Luciana Boiteux publicou textoontem (19), em que comenta as prisões de políticos ocorridas nos últimos dias como parte de uma narrativa para que a justiça seja vista como neutra, pois ao prender homens ricos, atende a todas as classes. Portanto, justificando o desmedido tratamento conferido às classes mais baixas, principalmente, a jovens e mulheres negras.

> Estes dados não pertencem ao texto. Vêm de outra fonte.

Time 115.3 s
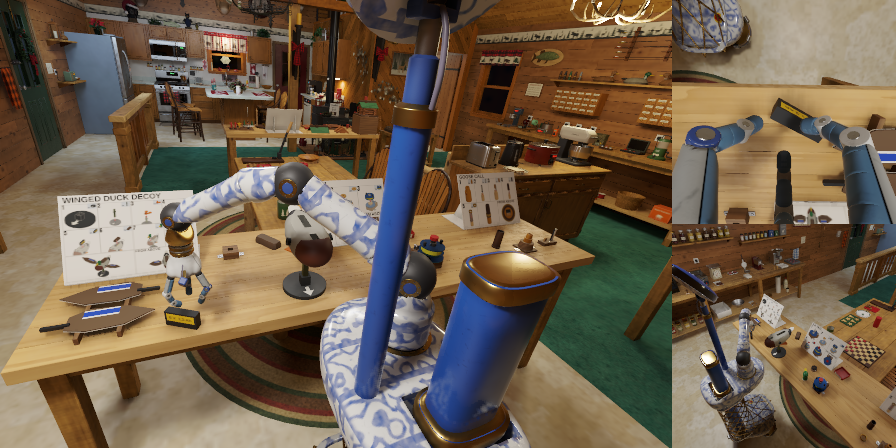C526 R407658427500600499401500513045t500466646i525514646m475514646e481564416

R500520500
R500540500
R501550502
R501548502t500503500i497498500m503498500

” Só pobres estão presos em celas lotadas e insalubres, cumprem integralmente sua pena, não tem direito a delação premiada nem a cela especial. “

Leia o artigo na íntegra:

As prisões de políticos “corruptos” amplamente noticiadas pela mídia corporativa atendem a anseios populares por “Justiça” e legitimam a lógica de que a justiça é “neutra”, pois atuaria contra todas as classes igualmente, “fazendo justiça”. Portanto, se as classes altas e governantes são presos de forma espetacular, mas “justa”, por crimes de corrupção, isso fortalece a “lógica” de que o sistema penal seria igualitário ao prender ricos e pobres. Vejam a perversidade: se esse sistema penal, portanto, seria legitimo, não teríamos porque denunciá-lo, já que pobres estariam lá por que “mereceram”, por serem “naturalmente criminosos”, por delitos patrimoniais e tráfico em sua maioria. Por outro lado, os ricos seriam presos apenas eventualmente porque praticariam “menos crimes”. Eis o discurso do Moro salvador: a Justiça “não falha” pois, trata a todos “com igualdade”, portanto, só Moro pode nos salvar… A justiça criminal é seletiva e instrumentalizada para proteger o poder e o capital. Só pobres estão presos em celas lotadas e insalubres, cumprem integralmente sua pena, não tem direito a delação premiada nem a cela especial. Quando ocorrem eventualmente prisões de “colarinhos brancos” e corruptos (criminosos do poder), isso se dá em meio a disputas políticas dentro da própria classe burguesa e servem apenas para legitimar esse sistema punitivo e perpetuar a dominação de classe (além de resolver conflitos internos da burguesia). Não há capitalismo que se sustente sem o sistema penal para apoiá-lo no controle dos corpos e das mentes. O discurso punitivo é estruturante para a manutenção do capitalismo, pois alimenta a perversa lógica da justiça e da igualdade do sistema punitivo, mas também do econômico, que dele decorre. Defender direitos humanos e garantias processuais é usar o discurso legalista contra o próprio sistema punitivo, é destacar as suas contradições internas. Hoje, é a única maneira de nós, juristas, atuarmos no cotidiano para reduzirmos os danos do encarceramento da população pobre e negra que habita nossos cárceres e que é morta pela polícia todos os dias. De fato, triste país o nosso em que o garantismo penal é revolucionário e contrahegemônico, mas essa é a realidade brasileira para a qual temos que estar atentas na luta política.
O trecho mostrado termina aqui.